As for Anslinger, the FBN, and the federal Marihuana Tax Act, Bonnie and Whitebread treaded a middle ground. They noted that recent studies in the 1960s and early 1970s had focused on the crusading zeal of Anslinger and the FBN, its bureaucratic exigencies and the need to expand,  moral crusades, and the possibility that Anslinger actually believed his own propaganda about the links between marijuana, crime, and insanity. “While each of these factors may have played some role,” they argued, “it is clear that the bureau did not single-handedly conjure up the idea of banning marihuana,” and therefore “the bureau cannot alone be credited with the pressure to outlaw the drug.” Nevertheless, they noted, “The bureau did… play a pivotal part.” When confronted with public apathy, administrative resistance, and professional opposition in the mid-1930s, Bonnie and Whitebread argued that Anslinger and the Bureau shifted strategies, moving away from advocating for a uniform state law and toward federal legislation. “The ‘marihuana menace’ was an ideal concept for such a campaign,” they argued, and as part of this effort, “the FBN supported all efforts, fact or fiction, to arouse public interest in the threat posed by marihuana and its users.”

One can easily see how this scholarship was, and continues to be, highly influential in the debate on marijuana criminalization. Narratives of racism, propaganda, and conspiracy from the 1910s and 1930s – especially with such clear contemporary evidence on the racist nature of the War on Drugs – make a powerful case for the folly of continued marijuana prohibition, especially one that appears ill-conceived from the beginning. Yet, as I hoped to show in part one of this series, there is a great deal more to the history of cannabis regulation in the United States than the propaganda and racism regularly attributed to Harry Anslinger and the FBN in the 1930s.
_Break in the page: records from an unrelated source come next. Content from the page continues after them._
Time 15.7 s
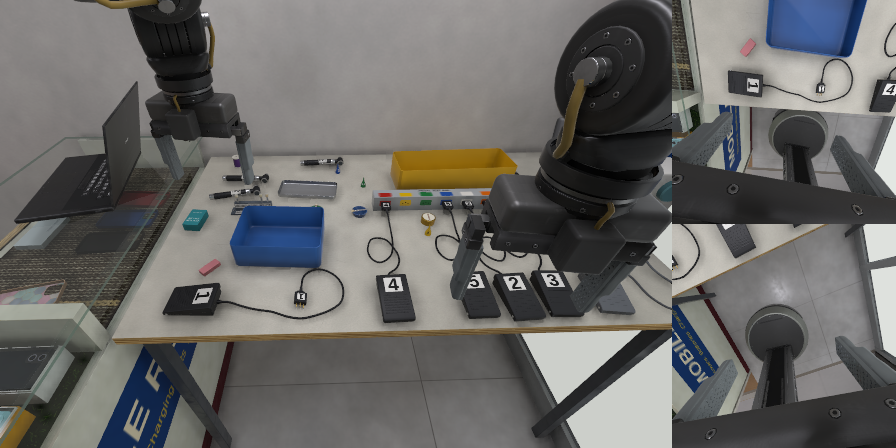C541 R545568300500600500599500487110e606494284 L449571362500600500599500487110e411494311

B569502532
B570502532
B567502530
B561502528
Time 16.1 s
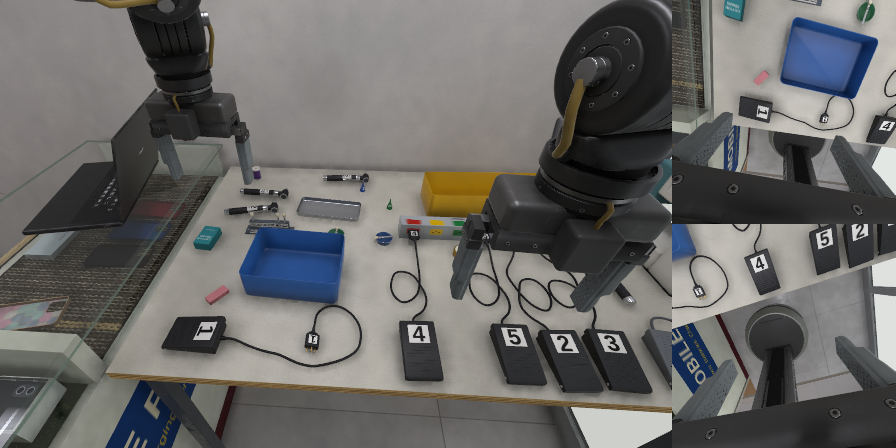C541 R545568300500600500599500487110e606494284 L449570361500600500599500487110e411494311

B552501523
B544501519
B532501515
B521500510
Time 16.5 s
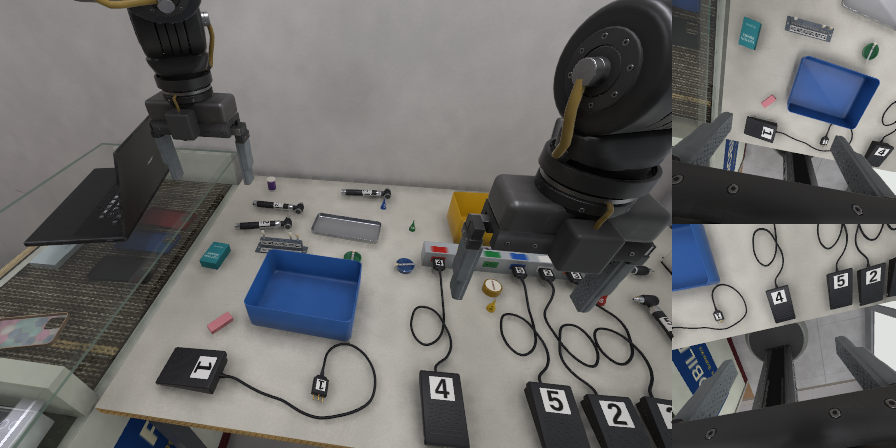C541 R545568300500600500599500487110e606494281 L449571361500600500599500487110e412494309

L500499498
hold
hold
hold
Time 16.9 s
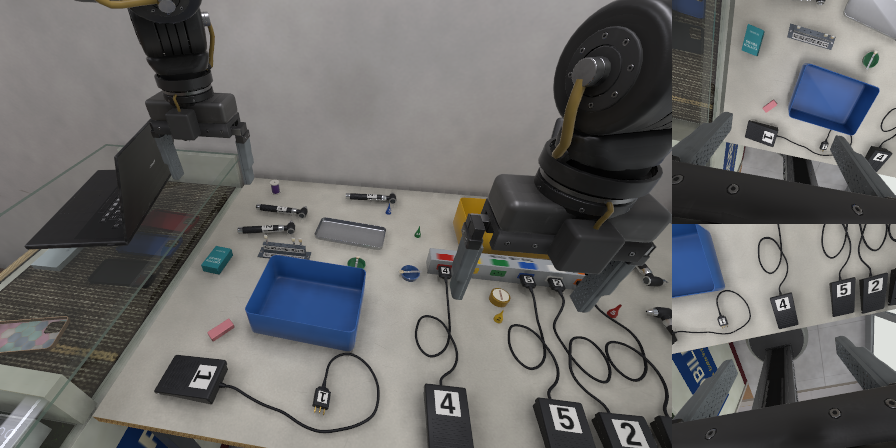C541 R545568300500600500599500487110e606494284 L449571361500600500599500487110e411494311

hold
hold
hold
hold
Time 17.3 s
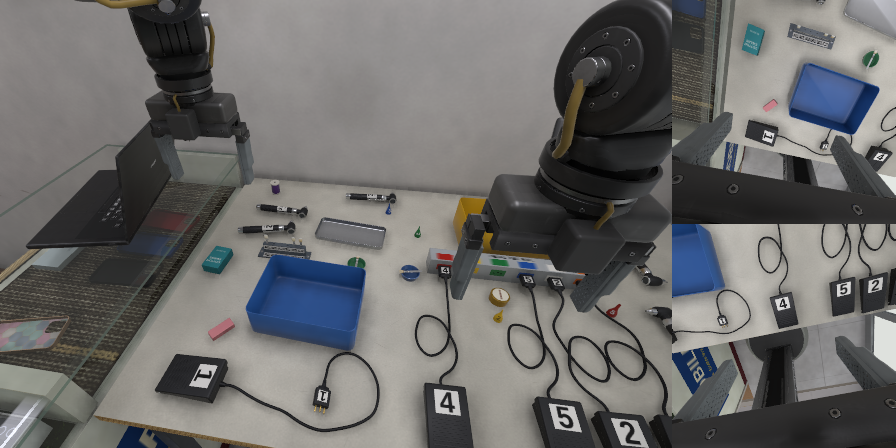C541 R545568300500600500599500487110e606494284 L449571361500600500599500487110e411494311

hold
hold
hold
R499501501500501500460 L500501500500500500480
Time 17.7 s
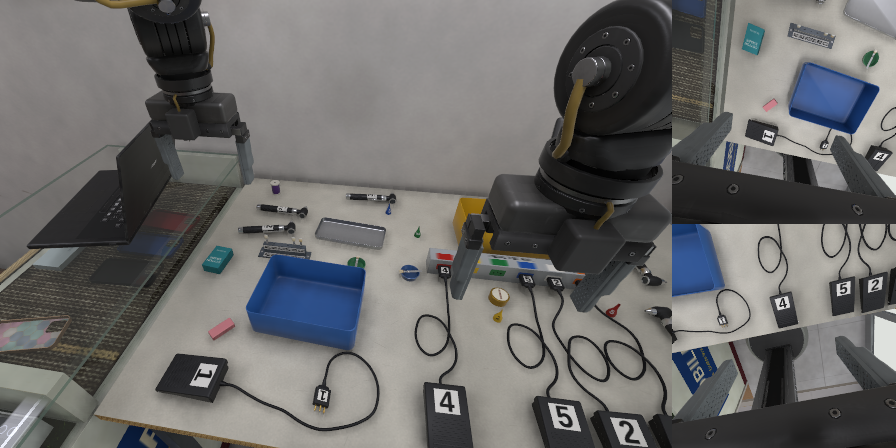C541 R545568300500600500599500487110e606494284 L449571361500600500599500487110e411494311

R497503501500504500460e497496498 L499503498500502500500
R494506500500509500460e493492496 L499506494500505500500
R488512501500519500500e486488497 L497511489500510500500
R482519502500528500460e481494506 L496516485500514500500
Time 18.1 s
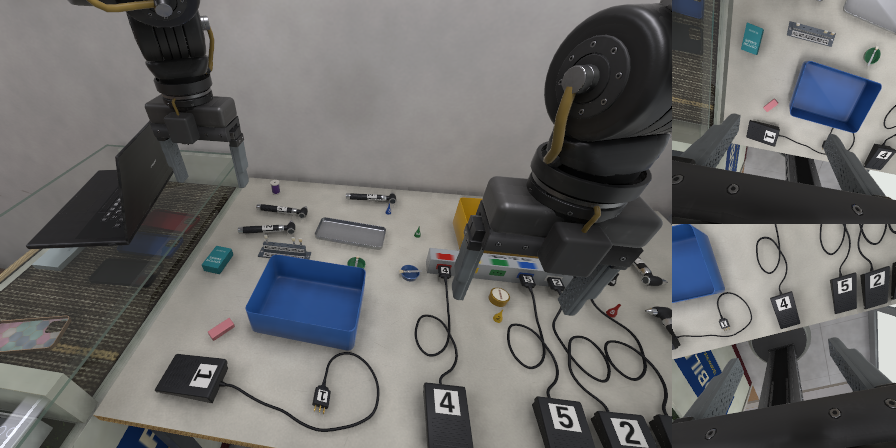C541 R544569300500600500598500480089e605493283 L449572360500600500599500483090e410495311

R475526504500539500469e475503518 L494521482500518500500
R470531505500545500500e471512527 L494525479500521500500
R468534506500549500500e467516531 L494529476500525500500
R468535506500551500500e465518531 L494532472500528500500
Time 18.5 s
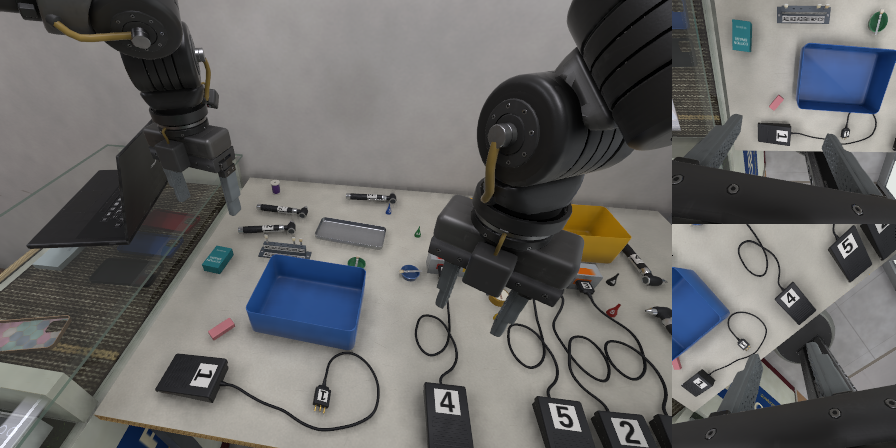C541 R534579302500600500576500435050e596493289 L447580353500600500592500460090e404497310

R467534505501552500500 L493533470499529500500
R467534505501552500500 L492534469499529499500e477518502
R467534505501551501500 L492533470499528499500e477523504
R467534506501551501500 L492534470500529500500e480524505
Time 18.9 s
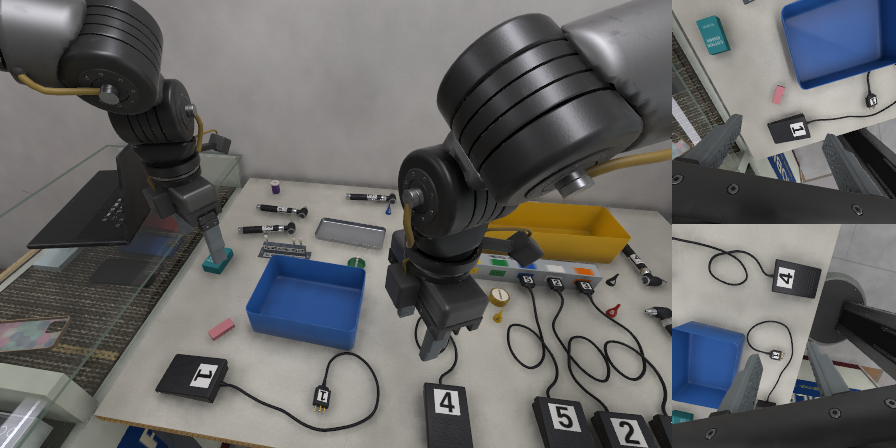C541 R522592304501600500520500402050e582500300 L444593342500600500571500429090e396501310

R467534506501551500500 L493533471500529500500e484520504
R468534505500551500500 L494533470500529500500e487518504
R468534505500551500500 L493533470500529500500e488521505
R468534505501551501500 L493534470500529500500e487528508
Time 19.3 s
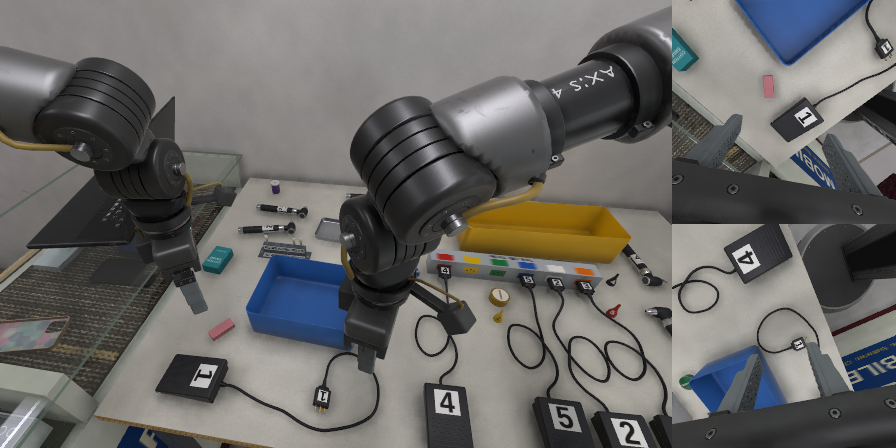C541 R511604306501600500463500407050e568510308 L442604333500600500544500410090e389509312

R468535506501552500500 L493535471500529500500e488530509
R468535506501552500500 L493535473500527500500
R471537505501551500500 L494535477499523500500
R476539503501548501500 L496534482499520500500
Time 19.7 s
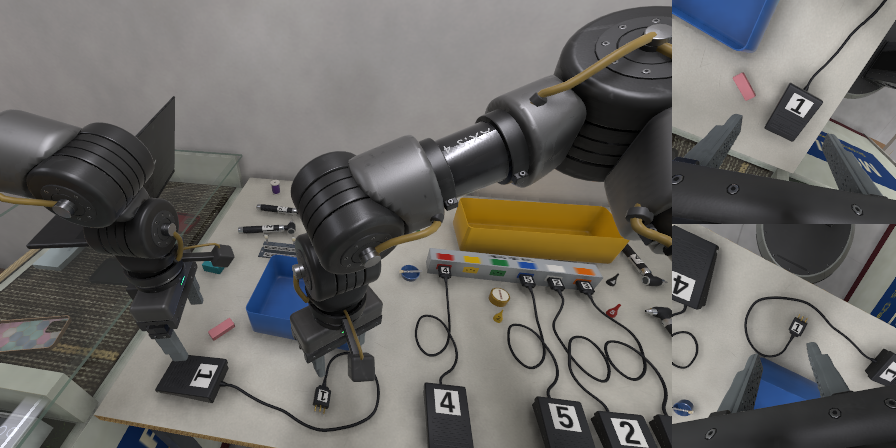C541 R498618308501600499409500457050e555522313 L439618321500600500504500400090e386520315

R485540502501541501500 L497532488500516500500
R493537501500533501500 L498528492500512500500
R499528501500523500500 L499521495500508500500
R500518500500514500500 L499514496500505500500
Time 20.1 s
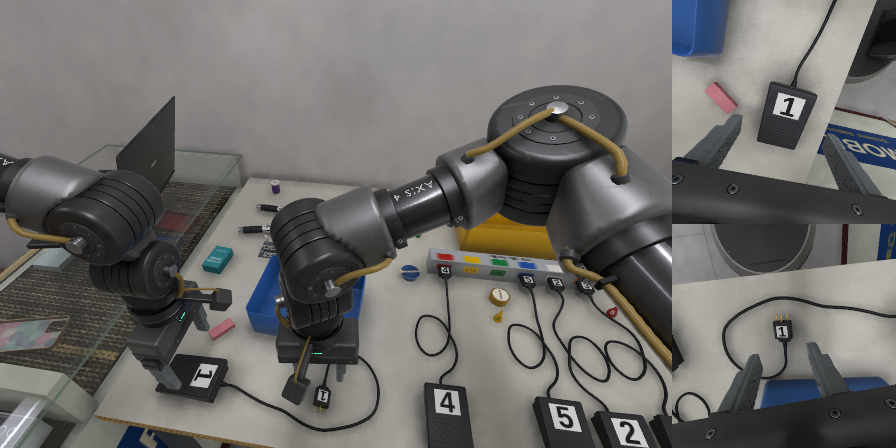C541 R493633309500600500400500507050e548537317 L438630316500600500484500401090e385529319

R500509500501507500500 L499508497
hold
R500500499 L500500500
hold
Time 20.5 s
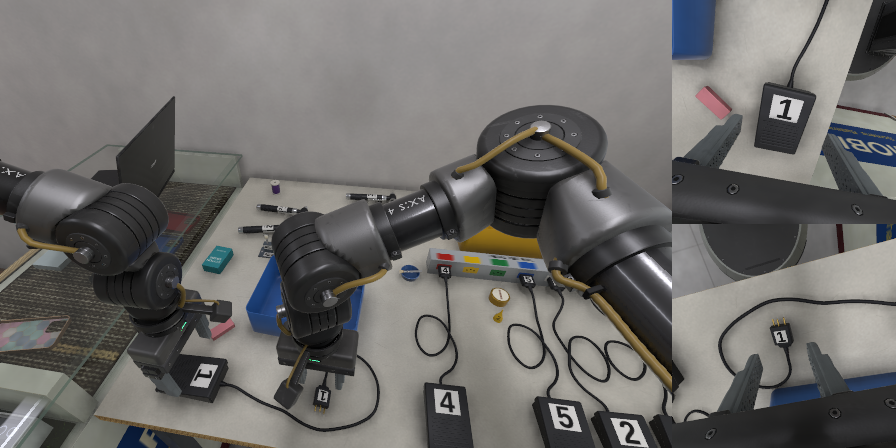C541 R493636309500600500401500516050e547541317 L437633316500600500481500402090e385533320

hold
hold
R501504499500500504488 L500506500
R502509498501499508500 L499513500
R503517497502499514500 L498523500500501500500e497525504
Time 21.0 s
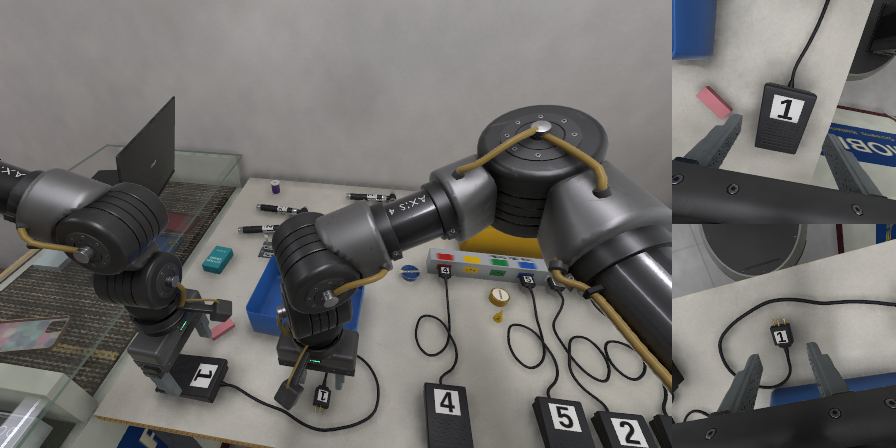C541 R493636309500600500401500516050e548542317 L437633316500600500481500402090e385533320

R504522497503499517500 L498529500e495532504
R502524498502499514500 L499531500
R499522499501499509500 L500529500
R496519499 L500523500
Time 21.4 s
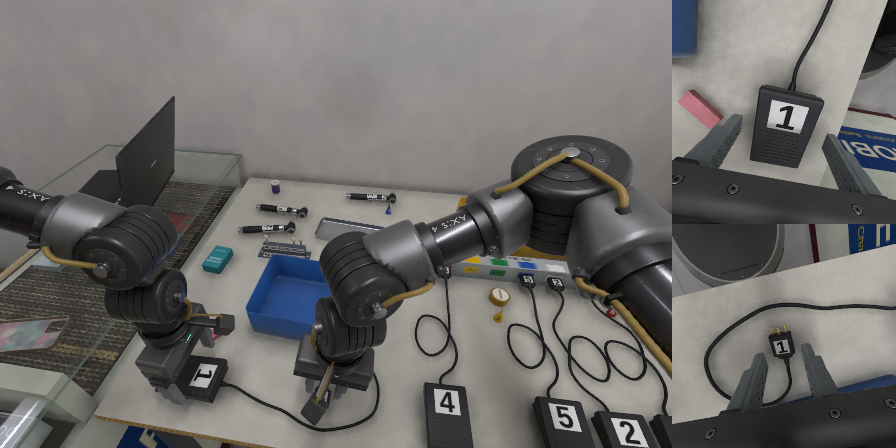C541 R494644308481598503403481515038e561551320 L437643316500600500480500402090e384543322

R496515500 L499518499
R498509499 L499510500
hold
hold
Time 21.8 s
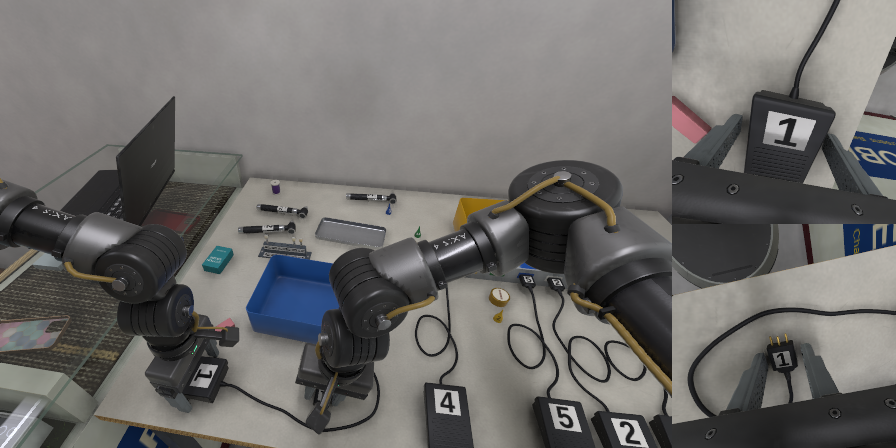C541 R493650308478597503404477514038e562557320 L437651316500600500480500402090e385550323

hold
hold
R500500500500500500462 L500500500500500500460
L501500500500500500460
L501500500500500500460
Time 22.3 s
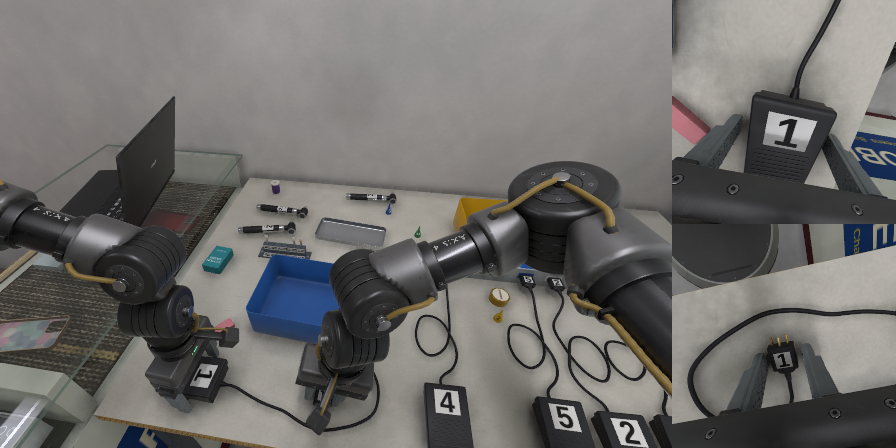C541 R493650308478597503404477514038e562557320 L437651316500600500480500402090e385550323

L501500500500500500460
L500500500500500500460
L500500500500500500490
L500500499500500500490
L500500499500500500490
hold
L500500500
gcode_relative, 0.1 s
Indeed, Isaac Campos has recently argued that the fundamental components of the “reefer madness” campaign were actually notions well rooted in Mexico during the nineteenth century. Moreover, the original research on Anslinger and the FBN produced in the 1960s and 1970s was also the product of a historically specific moment of marijuana liberalization; one that was turned back during the early 1980s in-part by a nationwide parent movement that pushed congress to enact a new series of mandatory minimum sentences under the Anti-Drug Abuse Act of 1986, including marijuana. Again, the argument here is not that those internet sites or editorials pointing to Anslinger and xenophobia are wrong, but to suggest that they are considering only one part of a much longer and more complex history. In our own moment of liberalizing sentiment on marijuana, we could do far worse than to call for a more inclusive history alongside more open and rigorous science. There is no doubt much to learn from both.